Delinquencies, Margin Pressures Cause Fieldstone to Lose $45MM

Fieldstone Investment Corp., Columbia, Md., posted a loss of $45 million, or $0.97 per share, for the third quarter, compared with net income of $23 million, or $0.47 per share, a year earlier.

The company, structured as a real estate investment trust, is parent of nonconforming lender Fieldstone Mortgage Co.

In a statement, Michael J. Sonnenfeld, president and chief executive, said the loss was because of increased reserves needed to cover delinquencies of the newer loans in its portfolio and continued market pressures on sale margins.

Servicing initiatives include accelerated intervention on delinquent loans, engagement of a delinquency and loss mitigation monitor for 2006 production, and elimination of high-delinquency products.

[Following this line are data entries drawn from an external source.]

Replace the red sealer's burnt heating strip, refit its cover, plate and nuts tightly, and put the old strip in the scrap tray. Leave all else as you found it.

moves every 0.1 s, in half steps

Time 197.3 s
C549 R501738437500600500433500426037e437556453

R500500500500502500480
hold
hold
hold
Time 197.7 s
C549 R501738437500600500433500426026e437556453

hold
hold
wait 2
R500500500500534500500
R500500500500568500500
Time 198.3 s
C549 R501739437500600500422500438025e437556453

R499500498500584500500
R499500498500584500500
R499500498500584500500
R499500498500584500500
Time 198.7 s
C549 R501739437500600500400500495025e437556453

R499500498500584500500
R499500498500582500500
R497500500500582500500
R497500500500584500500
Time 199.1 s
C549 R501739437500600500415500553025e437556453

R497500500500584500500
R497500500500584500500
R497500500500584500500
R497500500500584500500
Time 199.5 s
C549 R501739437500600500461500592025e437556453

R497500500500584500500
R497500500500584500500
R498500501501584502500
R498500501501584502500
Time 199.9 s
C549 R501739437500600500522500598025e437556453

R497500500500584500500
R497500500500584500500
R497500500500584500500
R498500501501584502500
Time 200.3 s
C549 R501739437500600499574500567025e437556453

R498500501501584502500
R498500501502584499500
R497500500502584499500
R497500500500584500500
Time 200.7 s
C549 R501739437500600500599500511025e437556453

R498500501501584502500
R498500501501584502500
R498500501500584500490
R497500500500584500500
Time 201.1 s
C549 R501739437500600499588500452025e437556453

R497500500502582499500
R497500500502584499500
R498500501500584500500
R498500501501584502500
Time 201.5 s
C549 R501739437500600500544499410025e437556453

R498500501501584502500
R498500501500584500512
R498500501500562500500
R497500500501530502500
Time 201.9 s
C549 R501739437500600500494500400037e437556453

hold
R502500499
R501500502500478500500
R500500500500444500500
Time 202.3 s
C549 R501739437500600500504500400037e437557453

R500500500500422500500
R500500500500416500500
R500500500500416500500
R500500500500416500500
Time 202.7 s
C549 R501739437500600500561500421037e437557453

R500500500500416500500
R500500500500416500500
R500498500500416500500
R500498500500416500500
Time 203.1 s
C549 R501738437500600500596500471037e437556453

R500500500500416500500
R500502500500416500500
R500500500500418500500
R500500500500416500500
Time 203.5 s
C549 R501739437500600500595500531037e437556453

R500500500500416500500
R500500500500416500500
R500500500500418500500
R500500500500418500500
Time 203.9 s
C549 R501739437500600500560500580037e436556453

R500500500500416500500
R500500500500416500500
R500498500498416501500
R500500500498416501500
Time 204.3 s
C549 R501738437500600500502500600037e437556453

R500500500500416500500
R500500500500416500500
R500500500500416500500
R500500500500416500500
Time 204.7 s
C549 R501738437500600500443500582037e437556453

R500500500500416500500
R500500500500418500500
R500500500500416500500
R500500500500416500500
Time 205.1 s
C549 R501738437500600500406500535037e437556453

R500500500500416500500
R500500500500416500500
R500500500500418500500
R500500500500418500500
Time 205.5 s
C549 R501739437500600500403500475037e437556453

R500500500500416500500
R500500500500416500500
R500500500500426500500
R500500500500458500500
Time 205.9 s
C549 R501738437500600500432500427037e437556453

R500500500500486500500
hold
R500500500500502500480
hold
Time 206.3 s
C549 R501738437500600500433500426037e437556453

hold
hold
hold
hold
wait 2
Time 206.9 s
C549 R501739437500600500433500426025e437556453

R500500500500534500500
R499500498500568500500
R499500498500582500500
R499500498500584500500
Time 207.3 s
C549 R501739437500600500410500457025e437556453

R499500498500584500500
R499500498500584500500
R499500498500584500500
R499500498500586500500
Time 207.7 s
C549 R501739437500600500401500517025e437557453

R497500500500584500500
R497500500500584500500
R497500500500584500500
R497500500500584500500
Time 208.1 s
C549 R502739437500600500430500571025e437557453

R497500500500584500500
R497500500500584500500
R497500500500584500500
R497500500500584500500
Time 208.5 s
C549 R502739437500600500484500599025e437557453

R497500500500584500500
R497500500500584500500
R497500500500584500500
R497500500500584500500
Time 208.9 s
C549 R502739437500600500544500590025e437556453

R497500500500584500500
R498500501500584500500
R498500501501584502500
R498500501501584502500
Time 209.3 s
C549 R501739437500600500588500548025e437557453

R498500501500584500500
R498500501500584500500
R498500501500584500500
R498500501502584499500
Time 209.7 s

It is reducing yield-spread premiums and consolidation operations centers. "Our origination initiatives include introduction of new alt-A products, a simplified rate sheet that reflects the actual rates at which we lend, and a new commission plan based on a loan's net value to the company. We have not reduced our credit quality nor changed our pricing discipline to increase originations, and we have eliminated the lowest-credit, highest-risk loans from our guidelines. "While we will not realize the full benefit of these initiatives immediately, we are confident that they will improve our competitive position in the marketplace," he said.

Fieldstone funded $1.4 billion of mortgages during the third quarter, a 5% decline from the second quarter and a 26% decline from the third quarter 2005. Included in the $2.2 billion third-quarter 2005 volume was $376 million originated in a discontinued conforming division.

Wholesale accounted for $1.2 billion of third-quarter 2006 production.

Sales premiums for its production fell from 2.1% in the second quarter to 1.8% in third quarter. Cost to produce as a percentage of mortgage loan fundings was 2.69%, an increase from 2.58% in the second quarter.